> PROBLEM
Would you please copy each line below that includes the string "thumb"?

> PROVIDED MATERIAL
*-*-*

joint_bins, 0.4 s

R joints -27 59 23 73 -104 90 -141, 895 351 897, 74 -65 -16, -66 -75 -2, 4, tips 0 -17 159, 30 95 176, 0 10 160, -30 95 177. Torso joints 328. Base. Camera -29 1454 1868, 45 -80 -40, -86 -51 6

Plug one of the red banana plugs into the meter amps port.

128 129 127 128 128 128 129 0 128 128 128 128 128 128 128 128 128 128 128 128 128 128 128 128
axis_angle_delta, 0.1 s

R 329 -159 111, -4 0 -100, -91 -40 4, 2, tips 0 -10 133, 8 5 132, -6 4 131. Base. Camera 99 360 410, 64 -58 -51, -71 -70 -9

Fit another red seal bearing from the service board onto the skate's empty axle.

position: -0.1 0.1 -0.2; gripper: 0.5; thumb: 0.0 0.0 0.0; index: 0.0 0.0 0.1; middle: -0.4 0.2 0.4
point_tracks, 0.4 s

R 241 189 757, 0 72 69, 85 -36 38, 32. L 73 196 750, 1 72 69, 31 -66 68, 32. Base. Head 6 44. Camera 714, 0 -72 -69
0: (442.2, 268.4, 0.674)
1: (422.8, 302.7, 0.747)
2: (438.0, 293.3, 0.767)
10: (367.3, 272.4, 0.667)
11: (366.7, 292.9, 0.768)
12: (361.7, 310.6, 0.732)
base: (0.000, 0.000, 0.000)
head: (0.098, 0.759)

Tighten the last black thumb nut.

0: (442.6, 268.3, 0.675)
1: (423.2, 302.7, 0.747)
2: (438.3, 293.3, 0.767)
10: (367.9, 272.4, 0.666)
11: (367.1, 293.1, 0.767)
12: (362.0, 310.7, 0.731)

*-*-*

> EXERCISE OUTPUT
position: -0.1 0.1 -0.2; gripper: 0.5; thumb: 0.0 0.0 0.0; index: 0.0 0.0 0.1; middle: -0.4 0.2 0.4
Tighten the last black thumb nut.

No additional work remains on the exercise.